In my cussed way, I find all the things that people dislike in him only add to my love. I like it that his will to win is so extreme that he can think of little else. (Interestingly, it is this that makes other tennis players admire him; ‘he just really wants it,’ said John McEnroe last week, with a doff of the cap from someone who really knows about tantrums and desire.) I like that he does not schmooze and oil up and read from the prescribed script. I am in awe of his work ethic: he practises for hours on end; runs, pumps weights and does mad feet-off-the-ground press ups to build up his physical fitness; he plunges himself into terrifying ice baths for a reason I cannot fathom. His dedication to his game is complete. So what if his after-match interviews are not festivals of style and wit?
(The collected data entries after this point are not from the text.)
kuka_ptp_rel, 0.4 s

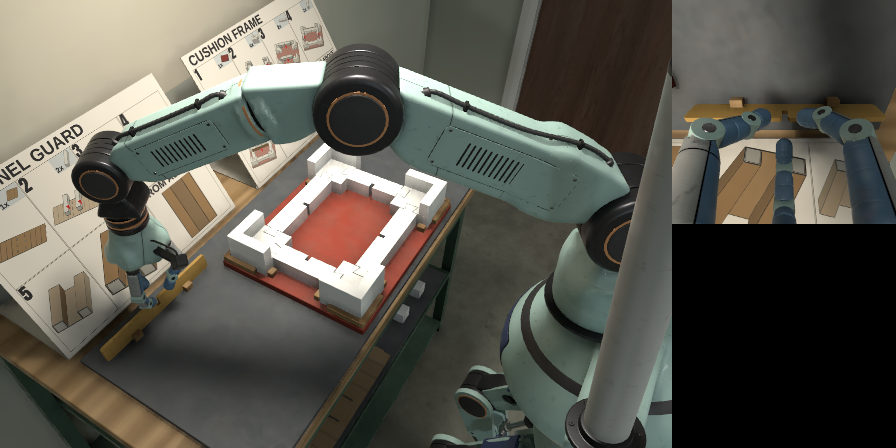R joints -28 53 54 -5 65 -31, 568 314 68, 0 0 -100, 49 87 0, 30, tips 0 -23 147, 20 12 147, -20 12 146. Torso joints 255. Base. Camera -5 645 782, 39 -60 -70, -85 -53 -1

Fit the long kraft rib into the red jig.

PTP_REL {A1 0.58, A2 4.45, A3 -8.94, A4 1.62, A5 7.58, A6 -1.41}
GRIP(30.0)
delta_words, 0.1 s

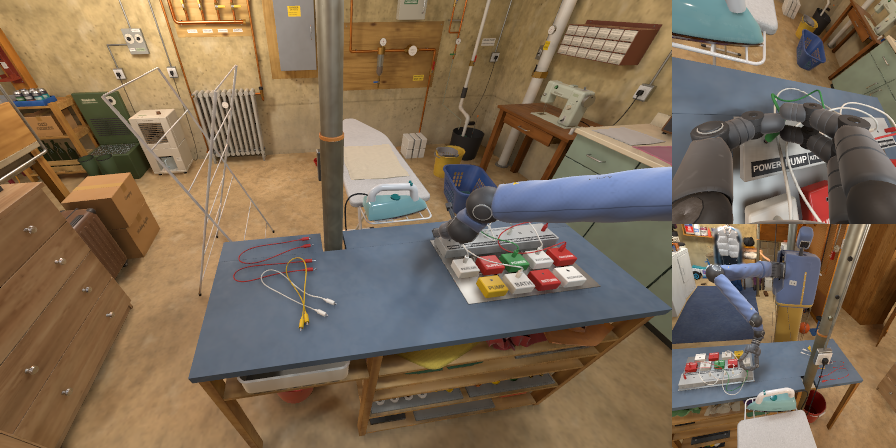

Oddly though, away from his playing persona, a completely different Murray emerges. I saw a Youtube clip of him being interviewed on Jonathan Ross; he was laughing his head off, not a hint of dourness in sight. At home, he likes playing Frisbee with his dog (massive points in my book, due to incurable canine bias), has a steady girlfriend for whom he buys presents on impulse, and goofs around with his coaches. Despite his reputation for rudeness, he took the time in the middle of one of the most high pressure tournaments of his career to send out a little tweet thanking the staff at his local Pizza Express for staying open late on Monday night so they could cook him a pizza. I call that both thoughtful and polite. ‘He is our hero,’ said the Pizza man, with staunch lack of equivocation. (When this was reported by the Associated Press, the writer could not resist observing that it was a plain old Margherita, appropriate for a man ‘who has been criticised in some quarters for lack of personality’. Go get your own damn personalities, I say to those quarters.) After his victory at Queens, the first thing he did was not preen for the crowd or pose for the cameras, but run over and give his mum a big kiss on the cheek. Petulant, schmetulant. He is also endearingly self-deprecating, a trait the British are supposed to adore, but seem to have overlooked in this case. When asked about the letter of good luck he received from our great Britannic Majesty, he did not showboat about it. ‘That was very nice of her,’ was all he said.

Still, even if he were the dour, awkward chap of popular myth, I think I would still like Andy Murray. When he plays one of those impossible cross court running forehands, it comes as close to poetry as sport ever can. Even I, knowing nothing of tennis, can see the beauty in it. I think he puts every atom of energy he has into his game, so there is nothing left over for playing public relations. He likes the crowd, but you suspect he can do without it. There is a sense of self-containment about him, as he stretches himself to reach the heights he craves. I think he is a purist, and whether he wins or loses this afternoon, I salute that in him.